Beda sensasi dengan mengajar kelas tinggi. Siswa dari kelas ini bisa dikatakan sudah lebih “ndolor” kata orang jawa. Mereka sudah lebih mengerti instruksi dan mimik bahasa tubuh saya kalau tidak menyukai sikap dari mereka yang menyimpang. Mereka lebih mudah dan siap untuk diarahkan. Tapi kembali ke sifat kekanakan mereka ya sama saja ketika sudah mengalami fase jenuh pasti akan melakukan hal yang lebih mengasyikan. Bedanya mereka menyalurkan ke hal lain seperti misalnya malah menggambar di buku ketika pelajaran, menulis surat, atau membuat mainan selama mereka tidak mendapat teguran. Di fase kelas ini juga siswa mulai berpikir kritis, apa yang disampaikan guru tidak serta merta mereka terima. Pernah saya salah dalam menjelaskan materi dan ada kesalahan dan di protes, hehe. Itu juga menjadi teguran bagi saya untuk lebih teliti lagi. Ada lagi ketika muncul pertanyaan yang super sekali dari mulut mereka dan membuat saya gelagapan untuk menjawab. Sejenak saya berpikir lebih baik saya jadikan PR saja daripada saya harus menjawab asal dan harus membohongi mereka dengan jawaban ngawur. Toh itu juga bukan berarti guru tahu segala hal, manusia tempat lupa. Bukan berarti guru yang tidak bisa menjawab pertanyaan muridnya akan merasa rendah dihadapan muridnya. Justru ini sebagai cambuk untuk saya dan pendidik lain untuk terus belajar sepanjang hayat. Lebih baik jujur kepada siswa saat belum tahu pasti jawaban dari pertanyaan siswa daripada menuruti gengsi yang justru menjerumuskan mereka. 

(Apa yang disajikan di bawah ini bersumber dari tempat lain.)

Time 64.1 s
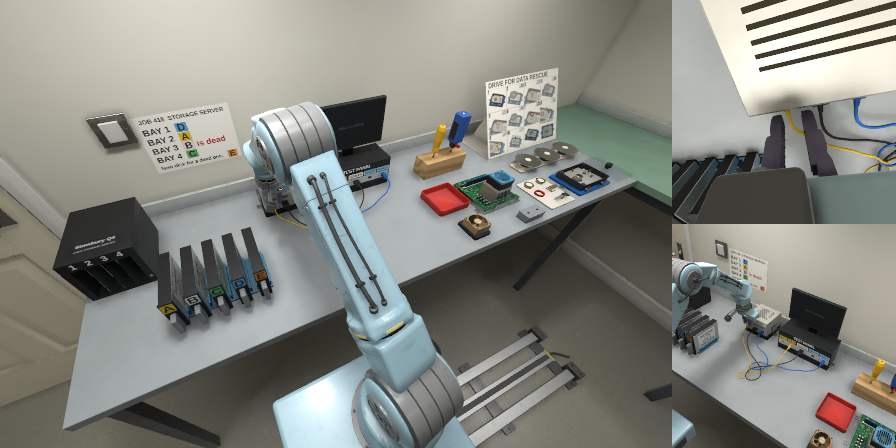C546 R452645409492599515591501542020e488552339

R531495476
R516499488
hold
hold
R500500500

Bersikap terbuka melatih siswa untuk mengerti dan mengakui keterbatasan kita sebagai manusia serta melatih kejujuran ketika kita tidak tahu akan sesuatu hal. Kebanyakan siswa akan diam ketika ditanya ada tidak yang belum jelas atau ada pertanyaan dan akan membisu ketika diberi pertanyaan. Perlu untuk melatih mereka berani mengungkapkan pendapat dan pertanyaan. Saya juga pernah mengalami didebat oleh anak-anak yang notabene bintang kelas. Dari mereka juga saya belajar ternyata anak-anak ini punya cara tersendiri menyelesaikan suatu masalah. Saya sangat senang dan bangga kalau berhadapan dengan mereka. Hal ini berarti mereka ada kemauan untuk menjadi beda. Jujur saja kalau soal mengajar saya lebih menyukai mengajar siswa kelas tinggi dibanding kelas rendah. Alasan utama ya itu, saya masih membatasi kesabaran saya. Untuk berhadapan dengan siswa kelas rendah masih payah. Jiwa ngemongnya belum ada hehe. Kalau kelas tinggi ya karena itu mereka sudah sedikit lebih “ndolor” dan tinggal diarahkan. Walaupun sebenarnya menjadi guru SD harus siap dengan segala hal dan segala kondisi. Hal ini masih menjadi pelecut semangat saya dalam memerbaiki diri. Semoga saya diberi kesempatan untuk menjadi pribadi lebih baik dan siap dalam mengarungi dunia pendidikan yang nantinya melejitkan tunas-tunas muda pengharum nama bangsa.

TETAP MENGABDI DEMI NEGERI WAHAI PENDIDIK, BELAJAR SEPANJANG HAYAT DAN TETAP SELALU BERSYUKUR.